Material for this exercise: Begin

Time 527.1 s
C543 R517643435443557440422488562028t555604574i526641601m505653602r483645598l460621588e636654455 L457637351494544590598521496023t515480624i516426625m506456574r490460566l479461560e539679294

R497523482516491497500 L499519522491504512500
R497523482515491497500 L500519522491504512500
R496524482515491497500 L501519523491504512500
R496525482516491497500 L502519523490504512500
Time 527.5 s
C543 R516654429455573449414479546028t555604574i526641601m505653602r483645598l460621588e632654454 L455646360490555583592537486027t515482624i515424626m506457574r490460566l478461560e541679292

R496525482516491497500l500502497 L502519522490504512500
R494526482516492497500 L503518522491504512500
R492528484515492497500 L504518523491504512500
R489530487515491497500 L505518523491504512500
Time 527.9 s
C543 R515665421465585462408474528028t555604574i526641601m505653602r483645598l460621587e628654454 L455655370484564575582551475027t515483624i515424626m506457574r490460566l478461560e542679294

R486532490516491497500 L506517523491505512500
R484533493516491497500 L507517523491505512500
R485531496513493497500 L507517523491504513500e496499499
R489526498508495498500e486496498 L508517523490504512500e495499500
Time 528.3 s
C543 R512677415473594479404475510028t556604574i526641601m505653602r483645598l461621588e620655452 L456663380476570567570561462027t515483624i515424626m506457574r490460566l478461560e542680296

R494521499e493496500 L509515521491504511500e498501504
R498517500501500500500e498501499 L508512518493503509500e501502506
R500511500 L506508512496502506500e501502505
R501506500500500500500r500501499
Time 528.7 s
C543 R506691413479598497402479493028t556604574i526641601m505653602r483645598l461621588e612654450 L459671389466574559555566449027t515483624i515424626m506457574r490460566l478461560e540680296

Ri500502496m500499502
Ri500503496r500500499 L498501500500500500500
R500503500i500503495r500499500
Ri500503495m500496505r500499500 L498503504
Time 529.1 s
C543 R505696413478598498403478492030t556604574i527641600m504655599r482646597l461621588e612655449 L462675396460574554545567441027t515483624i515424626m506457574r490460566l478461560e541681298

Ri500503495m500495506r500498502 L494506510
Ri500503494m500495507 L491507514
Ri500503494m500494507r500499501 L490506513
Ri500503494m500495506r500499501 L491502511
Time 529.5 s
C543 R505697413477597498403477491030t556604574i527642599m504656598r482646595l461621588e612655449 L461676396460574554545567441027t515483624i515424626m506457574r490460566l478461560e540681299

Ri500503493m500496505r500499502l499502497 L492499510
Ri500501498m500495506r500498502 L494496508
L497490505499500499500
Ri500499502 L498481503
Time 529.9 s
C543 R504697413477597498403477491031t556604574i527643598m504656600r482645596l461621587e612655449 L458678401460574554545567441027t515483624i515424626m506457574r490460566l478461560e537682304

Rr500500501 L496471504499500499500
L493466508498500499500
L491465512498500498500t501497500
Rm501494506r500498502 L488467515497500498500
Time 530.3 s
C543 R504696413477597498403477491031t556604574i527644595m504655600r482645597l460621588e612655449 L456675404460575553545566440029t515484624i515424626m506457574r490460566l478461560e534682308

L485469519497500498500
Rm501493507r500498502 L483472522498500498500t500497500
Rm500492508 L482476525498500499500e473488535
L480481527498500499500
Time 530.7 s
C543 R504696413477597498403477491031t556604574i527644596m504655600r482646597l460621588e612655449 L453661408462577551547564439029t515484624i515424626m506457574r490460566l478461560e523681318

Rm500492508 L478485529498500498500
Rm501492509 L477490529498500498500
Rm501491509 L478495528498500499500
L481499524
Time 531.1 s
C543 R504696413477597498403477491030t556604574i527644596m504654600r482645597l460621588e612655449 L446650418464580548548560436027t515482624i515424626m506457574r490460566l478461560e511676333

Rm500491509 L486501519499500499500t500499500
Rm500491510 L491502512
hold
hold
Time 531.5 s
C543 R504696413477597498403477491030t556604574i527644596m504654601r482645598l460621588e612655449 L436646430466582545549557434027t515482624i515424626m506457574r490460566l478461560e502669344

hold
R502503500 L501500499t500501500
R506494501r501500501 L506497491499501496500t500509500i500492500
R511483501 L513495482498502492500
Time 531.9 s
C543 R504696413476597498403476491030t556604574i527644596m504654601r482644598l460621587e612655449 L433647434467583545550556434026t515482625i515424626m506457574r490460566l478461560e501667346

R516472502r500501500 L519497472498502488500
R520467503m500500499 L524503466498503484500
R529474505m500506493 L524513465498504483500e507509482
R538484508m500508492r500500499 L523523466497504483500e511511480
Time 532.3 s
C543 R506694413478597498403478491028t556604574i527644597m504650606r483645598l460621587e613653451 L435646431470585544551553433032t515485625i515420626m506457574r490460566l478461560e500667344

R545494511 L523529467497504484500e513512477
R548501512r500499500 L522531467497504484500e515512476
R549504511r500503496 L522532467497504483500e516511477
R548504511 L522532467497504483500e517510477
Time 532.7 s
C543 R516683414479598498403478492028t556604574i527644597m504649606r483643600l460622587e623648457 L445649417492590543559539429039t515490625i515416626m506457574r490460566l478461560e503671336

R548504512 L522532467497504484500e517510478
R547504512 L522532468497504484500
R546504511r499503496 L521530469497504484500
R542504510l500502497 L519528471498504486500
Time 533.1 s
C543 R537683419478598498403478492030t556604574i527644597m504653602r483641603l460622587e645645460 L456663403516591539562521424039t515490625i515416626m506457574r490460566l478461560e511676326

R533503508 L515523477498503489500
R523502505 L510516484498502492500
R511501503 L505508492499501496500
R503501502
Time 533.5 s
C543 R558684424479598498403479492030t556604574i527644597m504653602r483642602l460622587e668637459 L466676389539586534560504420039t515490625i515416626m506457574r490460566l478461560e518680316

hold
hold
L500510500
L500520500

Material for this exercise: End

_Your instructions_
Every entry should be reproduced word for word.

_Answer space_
Time 527.1 s
C543 R517643435443557440422488562028t555604574i526641601m505653602r483645598l460621588e636654455 L457637351494544590598521496023t515480624i516426625m506456574r490460566l479461560e539679294

R497523482516491497500 L499519522491504512500
R497523482515491497500 L500519522491504512500
R496524482515491497500 L501519523491504512500
R496525482516491497500 L502519523490504512500
Time 527.5 s
C543 R516654429455573449414479546028t555604574i526641601m505653602r483645598l460621588e632654454 L455646360490555583592537486027t515482624i515424626m506457574r490460566l478461560e541679292

R496525482516491497500l500502497 L502519522490504512500
R494526482516492497500 L503518522491504512500
R492528484515492497500 L504518523491504512500
R489530487515491497500 L505518523491504512500
Time 527.9 s
C543 R515665421465585462408474528028t555604574i526641601m505653602r483645598l460621587e628654454 L455655370484564575582551475027t515483624i515424626m506457574r490460566l478461560e542679294

R486532490516491497500 L506517523491505512500
R484533493516491497500 L507517523491505512500
R485531496513493497500 L507517523491504513500e496499499
R489526498508495498500e486496498 L508517523490504512500e495499500
Time 528.3 s
C543 R512677415473594479404475510028t556604574i526641601m505653602r483645598l461621588e620655452 L456663380476570567570561462027t515483624i515424626m506457574r490460566l478461560e542680296

R494521499e493496500 L509515521491504511500e498501504
R498517500501500500500e498501499 L508512518493503509500e501502506
R500511500 L506508512496502506500e501502505
R501506500500500500500r500501499
Time 528.7 s
C543 R506691413479598497402479493028t556604574i526641601m505653602r483645598l461621588e612654450 L459671389466574559555566449027t515483624i515424626m506457574r490460566l478461560e540680296

Ri500502496m500499502
Ri500503496r500500499 L498501500500500500500
R500503500i500503495r500499500
Ri500503495m500496505r500499500 L498503504
Time 529.1 s
C543 R505696413478598498403478492030t556604574i527641600m504655599r482646597l461621588e612655449 L462675396460574554545567441027t515483624i515424626m506457574r490460566l478461560e541681298

Ri500503495m500495506r500498502 L494506510
Ri500503494m500495507 L491507514
Ri500503494m500494507r500499501 L490506513
Ri500503494m500495506r500499501 L491502511
Time 529.5 s
C543 R505697413477597498403477491030t556604574i527642599m504656598r482646595l461621588e612655449 L461676396460574554545567441027t515483624i515424626m506457574r490460566l478461560e540681299

Ri500503493m500496505r500499502l499502497 L492499510
Ri500501498m500495506r500498502 L494496508
L497490505499500499500
Ri500499502 L498481503
Time 529.9 s
C543 R504697413477597498403477491031t556604574i527643598m504656600r482645596l461621587e612655449 L458678401460574554545567441027t515483624i515424626m506457574r490460566l478461560e537682304

Rr500500501 L496471504499500499500
L493466508498500499500
L491465512498500498500t501497500
Rm501494506r500498502 L488467515497500498500
Time 530.3 s
C543 R504696413477597498403477491031t556604574i527644595m504655600r482645597l460621588e612655449 L456675404460575553545566440029t515484624i515424626m506457574r490460566l478461560e534682308

L485469519497500498500
Rm501493507r500498502 L483472522498500498500t500497500
Rm500492508 L482476525498500499500e473488535
L480481527498500499500
Time 530.7 s
C543 R504696413477597498403477491031t556604574i527644596m504655600r482646597l460621588e612655449 L453661408462577551547564439029t515484624i515424626m506457574r490460566l478461560e523681318

Rm500492508 L478485529498500498500
Rm501492509 L477490529498500498500
Rm501491509 L478495528498500499500
L481499524
Time 531.1 s
C543 R504696413477597498403477491030t556604574i527644596m504654600r482645597l460621588e612655449 L446650418464580548548560436027t515482624i515424626m506457574r490460566l478461560e511676333

Rm500491509 L486501519499500499500t500499500
Rm500491510 L491502512
hold
hold
Time 531.5 s
C543 R504696413477597498403477491030t556604574i527644596m504654601r482645598l460621588e612655449 L436646430466582545549557434027t515482624i515424626m506457574r490460566l478461560e502669344

hold
R502503500 L501500499t500501500
R506494501r501500501 L506497491499501496500t500509500i500492500
R511483501 L513495482498502492500
Time 531.9 s
C543 R504696413476597498403476491030t556604574i527644596m504654601r482644598l460621587e612655449 L433647434467583545550556434026t515482625i515424626m506457574r490460566l478461560e501667346

R516472502r500501500 L519497472498502488500
R520467503m500500499 L524503466498503484500
R529474505m500506493 L524513465498504483500e507509482
R538484508m500508492r500500499 L523523466497504483500e511511480
Time 532.3 s
C543 R506694413478597498403478491028t556604574i527644597m504650606r483645598l460621587e613653451 L435646431470585544551553433032t515485625i515420626m506457574r490460566l478461560e500667344

R545494511 L523529467497504484500e513512477
R548501512r500499500 L522531467497504484500e515512476
R549504511r500503496 L522532467497504483500e516511477
R548504511 L522532467497504483500e517510477
Time 532.7 s
C543 R516683414479598498403478492028t556604574i527644597m504649606r483643600l460622587e623648457 L445649417492590543559539429039t515490625i515416626m506457574r490460566l478461560e503671336

R548504512 L522532467497504484500e517510478
R547504512 L522532468497504484500
R546504511r499503496 L521530469497504484500
R542504510l500502497 L519528471498504486500
Time 533.1 s
C543 R537683419478598498403478492030t556604574i527644597m504653602r483641603l460622587e645645460 L456663403516591539562521424039t515490625i515416626m506457574r490460566l478461560e511676326

R533503508 L515523477498503489500
R523502505 L510516484498502492500
R511501503 L505508492499501496500
R503501502
Time 533.5 s
C543 R558684424479598498403479492030t556604574i527644597m504653602r483642602l460622587e668637459 L466676389539586534560504420039t515490625i515416626m506457574r490460566l478461560e518680316

hold
hold
L500510500
L500520500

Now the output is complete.